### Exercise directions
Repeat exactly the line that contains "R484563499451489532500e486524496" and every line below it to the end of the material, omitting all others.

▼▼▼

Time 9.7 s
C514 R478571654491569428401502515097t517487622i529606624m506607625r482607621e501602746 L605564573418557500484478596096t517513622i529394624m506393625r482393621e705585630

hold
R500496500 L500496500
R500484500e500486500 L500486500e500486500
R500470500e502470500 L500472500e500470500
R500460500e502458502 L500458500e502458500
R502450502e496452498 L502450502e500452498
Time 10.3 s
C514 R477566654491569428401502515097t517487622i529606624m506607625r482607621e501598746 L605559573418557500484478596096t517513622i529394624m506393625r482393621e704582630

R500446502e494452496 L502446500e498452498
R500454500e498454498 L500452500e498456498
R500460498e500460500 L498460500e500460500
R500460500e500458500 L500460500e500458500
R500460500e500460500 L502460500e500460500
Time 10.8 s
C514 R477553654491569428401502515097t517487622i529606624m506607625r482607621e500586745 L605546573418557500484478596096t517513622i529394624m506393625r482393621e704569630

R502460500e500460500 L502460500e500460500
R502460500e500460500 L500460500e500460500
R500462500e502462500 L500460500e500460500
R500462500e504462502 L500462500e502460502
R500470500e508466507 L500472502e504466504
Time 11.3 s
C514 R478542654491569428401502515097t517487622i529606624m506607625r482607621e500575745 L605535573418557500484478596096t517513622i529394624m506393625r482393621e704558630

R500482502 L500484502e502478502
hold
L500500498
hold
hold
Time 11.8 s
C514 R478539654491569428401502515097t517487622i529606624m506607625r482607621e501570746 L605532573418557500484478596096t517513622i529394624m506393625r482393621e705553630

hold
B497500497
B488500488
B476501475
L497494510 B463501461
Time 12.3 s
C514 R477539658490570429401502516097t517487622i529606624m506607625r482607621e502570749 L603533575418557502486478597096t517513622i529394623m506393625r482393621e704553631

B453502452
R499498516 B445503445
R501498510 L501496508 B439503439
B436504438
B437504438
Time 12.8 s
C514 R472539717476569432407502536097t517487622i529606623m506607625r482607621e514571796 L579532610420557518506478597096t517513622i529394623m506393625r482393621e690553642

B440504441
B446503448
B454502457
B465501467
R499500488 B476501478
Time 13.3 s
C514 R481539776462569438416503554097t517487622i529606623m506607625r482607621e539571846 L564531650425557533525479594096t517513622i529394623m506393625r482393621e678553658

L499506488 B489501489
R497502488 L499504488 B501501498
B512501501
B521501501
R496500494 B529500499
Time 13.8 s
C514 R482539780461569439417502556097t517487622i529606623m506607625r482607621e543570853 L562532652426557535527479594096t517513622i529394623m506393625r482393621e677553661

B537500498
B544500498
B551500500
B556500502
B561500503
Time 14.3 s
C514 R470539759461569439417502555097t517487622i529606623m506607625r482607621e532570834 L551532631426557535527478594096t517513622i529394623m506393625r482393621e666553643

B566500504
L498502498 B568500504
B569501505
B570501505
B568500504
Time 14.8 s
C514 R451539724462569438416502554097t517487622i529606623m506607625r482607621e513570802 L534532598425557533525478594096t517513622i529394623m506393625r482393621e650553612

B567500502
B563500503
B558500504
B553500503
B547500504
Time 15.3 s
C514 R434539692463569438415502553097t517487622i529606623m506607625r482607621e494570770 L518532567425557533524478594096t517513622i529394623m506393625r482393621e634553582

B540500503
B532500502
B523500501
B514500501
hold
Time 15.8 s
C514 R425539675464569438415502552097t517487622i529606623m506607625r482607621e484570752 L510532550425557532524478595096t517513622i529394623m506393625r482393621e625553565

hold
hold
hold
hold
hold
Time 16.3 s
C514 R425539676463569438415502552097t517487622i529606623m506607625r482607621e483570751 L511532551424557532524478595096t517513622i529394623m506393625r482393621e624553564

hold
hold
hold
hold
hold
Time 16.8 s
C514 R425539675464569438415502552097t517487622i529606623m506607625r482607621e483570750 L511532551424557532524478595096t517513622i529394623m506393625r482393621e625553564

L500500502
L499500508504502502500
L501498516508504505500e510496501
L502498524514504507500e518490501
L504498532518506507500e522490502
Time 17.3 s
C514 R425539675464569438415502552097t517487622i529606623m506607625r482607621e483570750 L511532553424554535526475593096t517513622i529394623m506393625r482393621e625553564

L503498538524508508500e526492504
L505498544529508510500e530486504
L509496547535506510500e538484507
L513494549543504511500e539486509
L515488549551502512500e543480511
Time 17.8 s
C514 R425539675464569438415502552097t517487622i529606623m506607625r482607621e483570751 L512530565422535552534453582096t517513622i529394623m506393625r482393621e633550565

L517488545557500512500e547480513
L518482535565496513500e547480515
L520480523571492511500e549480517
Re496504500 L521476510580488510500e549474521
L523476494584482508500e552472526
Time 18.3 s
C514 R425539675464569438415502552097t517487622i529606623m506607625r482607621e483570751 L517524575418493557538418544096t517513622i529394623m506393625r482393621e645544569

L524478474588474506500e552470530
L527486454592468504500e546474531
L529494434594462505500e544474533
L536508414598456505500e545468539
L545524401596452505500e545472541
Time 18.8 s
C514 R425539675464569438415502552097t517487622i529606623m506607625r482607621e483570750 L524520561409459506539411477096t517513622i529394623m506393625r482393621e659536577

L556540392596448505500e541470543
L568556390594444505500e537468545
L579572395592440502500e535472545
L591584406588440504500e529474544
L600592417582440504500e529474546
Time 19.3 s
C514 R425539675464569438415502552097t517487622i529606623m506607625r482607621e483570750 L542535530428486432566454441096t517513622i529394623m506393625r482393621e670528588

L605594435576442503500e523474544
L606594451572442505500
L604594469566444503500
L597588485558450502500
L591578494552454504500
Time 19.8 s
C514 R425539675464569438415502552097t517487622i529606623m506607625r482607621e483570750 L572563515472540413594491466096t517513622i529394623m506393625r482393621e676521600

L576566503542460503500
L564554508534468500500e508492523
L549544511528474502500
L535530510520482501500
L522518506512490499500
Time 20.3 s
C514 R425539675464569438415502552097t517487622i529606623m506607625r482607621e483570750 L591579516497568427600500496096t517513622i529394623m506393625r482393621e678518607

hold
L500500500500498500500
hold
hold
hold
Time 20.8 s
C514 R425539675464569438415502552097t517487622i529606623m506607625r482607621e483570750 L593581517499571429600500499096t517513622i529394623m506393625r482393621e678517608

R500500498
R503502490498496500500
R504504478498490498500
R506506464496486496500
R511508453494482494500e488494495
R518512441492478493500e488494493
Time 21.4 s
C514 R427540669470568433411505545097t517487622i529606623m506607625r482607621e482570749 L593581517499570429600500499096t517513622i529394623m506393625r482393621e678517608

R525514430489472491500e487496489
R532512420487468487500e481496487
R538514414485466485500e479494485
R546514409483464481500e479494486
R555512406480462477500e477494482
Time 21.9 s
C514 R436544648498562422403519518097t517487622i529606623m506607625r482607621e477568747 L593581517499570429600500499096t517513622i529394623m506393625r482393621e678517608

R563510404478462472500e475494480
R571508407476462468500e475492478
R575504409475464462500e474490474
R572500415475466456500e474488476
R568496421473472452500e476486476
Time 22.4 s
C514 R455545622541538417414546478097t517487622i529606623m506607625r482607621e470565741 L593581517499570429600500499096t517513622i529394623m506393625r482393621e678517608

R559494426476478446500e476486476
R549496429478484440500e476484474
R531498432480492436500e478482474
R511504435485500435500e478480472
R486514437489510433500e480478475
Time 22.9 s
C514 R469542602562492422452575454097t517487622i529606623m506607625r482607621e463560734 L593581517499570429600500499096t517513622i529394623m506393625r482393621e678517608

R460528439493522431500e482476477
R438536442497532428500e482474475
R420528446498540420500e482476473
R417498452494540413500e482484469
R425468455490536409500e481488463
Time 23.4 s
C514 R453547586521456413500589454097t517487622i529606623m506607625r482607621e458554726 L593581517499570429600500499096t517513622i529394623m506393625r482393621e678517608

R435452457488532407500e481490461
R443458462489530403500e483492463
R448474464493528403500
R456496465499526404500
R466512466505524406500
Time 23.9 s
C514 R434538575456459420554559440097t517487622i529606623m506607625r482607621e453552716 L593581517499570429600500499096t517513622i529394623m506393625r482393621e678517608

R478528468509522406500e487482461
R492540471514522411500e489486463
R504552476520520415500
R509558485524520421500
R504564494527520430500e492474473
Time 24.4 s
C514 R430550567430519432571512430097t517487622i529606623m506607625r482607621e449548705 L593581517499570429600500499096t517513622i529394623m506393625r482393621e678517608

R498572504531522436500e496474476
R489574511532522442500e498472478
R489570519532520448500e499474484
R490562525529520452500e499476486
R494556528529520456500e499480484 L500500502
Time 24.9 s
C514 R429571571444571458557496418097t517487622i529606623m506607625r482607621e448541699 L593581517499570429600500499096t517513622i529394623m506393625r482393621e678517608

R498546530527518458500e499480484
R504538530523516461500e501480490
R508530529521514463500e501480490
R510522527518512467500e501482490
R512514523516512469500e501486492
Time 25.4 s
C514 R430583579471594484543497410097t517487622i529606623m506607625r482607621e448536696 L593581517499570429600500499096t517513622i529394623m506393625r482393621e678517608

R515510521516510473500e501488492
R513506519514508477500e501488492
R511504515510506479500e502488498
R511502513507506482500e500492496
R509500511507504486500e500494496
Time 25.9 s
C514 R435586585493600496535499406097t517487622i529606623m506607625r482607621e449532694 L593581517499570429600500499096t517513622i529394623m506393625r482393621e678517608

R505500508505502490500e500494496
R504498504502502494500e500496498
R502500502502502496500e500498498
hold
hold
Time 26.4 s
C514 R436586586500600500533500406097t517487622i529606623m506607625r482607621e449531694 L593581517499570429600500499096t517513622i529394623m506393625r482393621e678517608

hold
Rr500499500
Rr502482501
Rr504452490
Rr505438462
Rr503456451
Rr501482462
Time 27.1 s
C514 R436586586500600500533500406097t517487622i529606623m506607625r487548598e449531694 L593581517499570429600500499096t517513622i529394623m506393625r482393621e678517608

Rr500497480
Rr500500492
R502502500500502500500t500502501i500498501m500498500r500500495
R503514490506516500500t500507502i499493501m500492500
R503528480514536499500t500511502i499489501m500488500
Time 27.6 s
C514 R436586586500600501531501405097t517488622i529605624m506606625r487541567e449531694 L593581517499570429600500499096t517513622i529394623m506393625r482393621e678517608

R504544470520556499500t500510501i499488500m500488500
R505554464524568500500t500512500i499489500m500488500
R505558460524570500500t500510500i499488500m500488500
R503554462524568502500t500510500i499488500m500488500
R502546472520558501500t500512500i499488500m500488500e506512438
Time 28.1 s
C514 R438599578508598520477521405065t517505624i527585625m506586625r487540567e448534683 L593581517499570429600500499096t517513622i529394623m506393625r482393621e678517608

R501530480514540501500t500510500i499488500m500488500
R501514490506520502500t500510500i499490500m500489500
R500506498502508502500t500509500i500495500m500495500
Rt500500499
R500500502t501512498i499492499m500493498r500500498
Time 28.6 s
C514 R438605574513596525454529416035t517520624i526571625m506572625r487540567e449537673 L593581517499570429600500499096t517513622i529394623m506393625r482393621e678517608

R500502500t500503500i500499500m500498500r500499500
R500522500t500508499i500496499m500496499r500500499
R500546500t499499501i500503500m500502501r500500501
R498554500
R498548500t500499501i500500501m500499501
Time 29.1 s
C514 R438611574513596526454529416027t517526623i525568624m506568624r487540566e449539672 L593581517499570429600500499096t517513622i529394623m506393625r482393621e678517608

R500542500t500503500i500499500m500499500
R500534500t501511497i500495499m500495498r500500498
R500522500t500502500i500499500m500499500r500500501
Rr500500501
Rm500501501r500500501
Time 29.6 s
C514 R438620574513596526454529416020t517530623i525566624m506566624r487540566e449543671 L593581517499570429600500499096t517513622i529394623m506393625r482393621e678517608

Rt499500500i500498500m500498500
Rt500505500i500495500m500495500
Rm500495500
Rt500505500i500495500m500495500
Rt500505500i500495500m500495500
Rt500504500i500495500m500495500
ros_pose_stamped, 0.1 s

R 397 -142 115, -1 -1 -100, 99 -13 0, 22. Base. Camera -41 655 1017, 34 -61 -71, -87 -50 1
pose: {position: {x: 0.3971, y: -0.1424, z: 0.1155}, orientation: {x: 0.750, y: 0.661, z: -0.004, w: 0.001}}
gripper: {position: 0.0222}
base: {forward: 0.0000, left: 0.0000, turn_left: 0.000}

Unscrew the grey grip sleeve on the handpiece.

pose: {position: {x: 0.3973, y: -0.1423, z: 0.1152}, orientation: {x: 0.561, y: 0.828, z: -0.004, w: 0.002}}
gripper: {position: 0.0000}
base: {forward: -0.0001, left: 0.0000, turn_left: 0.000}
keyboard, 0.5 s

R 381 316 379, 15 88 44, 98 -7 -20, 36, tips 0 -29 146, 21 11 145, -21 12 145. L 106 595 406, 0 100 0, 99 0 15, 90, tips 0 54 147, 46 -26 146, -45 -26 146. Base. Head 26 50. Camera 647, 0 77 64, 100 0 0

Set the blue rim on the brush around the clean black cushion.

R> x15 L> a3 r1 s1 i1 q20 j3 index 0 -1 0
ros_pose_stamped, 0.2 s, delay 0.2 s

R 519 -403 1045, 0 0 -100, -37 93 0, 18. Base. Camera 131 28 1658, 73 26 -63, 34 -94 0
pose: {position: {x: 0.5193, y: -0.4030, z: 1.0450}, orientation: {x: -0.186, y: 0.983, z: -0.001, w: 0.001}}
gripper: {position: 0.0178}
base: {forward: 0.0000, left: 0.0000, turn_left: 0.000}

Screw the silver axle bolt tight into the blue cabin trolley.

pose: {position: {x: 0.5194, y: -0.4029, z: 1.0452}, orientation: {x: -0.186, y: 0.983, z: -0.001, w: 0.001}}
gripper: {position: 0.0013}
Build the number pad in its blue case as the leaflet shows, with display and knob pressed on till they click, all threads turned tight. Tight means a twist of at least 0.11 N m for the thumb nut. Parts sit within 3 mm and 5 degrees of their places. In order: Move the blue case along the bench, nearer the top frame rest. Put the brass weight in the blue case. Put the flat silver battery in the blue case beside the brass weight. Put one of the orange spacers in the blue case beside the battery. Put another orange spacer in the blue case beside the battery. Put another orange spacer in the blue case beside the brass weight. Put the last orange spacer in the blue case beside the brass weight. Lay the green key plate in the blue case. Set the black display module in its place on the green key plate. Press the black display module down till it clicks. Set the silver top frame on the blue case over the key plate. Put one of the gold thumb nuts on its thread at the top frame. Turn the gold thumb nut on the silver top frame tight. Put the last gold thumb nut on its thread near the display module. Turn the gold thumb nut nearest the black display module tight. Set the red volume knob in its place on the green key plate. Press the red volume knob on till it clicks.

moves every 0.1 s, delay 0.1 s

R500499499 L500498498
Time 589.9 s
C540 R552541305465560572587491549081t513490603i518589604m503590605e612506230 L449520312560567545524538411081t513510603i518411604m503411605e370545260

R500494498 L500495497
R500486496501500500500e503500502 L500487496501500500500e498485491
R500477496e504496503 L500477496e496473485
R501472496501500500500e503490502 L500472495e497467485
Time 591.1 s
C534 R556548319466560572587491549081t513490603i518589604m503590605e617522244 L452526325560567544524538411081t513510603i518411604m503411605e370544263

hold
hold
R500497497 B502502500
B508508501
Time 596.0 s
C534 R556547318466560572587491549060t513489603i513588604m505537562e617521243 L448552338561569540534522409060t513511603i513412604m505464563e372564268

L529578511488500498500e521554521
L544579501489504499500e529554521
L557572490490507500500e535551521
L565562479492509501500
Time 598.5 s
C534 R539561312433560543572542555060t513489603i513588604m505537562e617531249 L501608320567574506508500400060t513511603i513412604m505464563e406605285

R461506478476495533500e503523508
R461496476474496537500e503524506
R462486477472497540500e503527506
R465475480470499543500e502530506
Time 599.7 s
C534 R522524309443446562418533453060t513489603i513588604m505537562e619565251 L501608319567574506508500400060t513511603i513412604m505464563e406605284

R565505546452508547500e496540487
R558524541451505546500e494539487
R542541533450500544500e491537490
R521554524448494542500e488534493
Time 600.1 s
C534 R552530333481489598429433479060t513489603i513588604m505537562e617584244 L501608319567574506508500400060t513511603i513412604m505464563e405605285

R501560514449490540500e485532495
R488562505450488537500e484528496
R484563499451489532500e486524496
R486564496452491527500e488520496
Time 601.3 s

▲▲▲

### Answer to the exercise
R484563499451489532500e486524496
R486564496452491527500e488520496
Time 601.3 s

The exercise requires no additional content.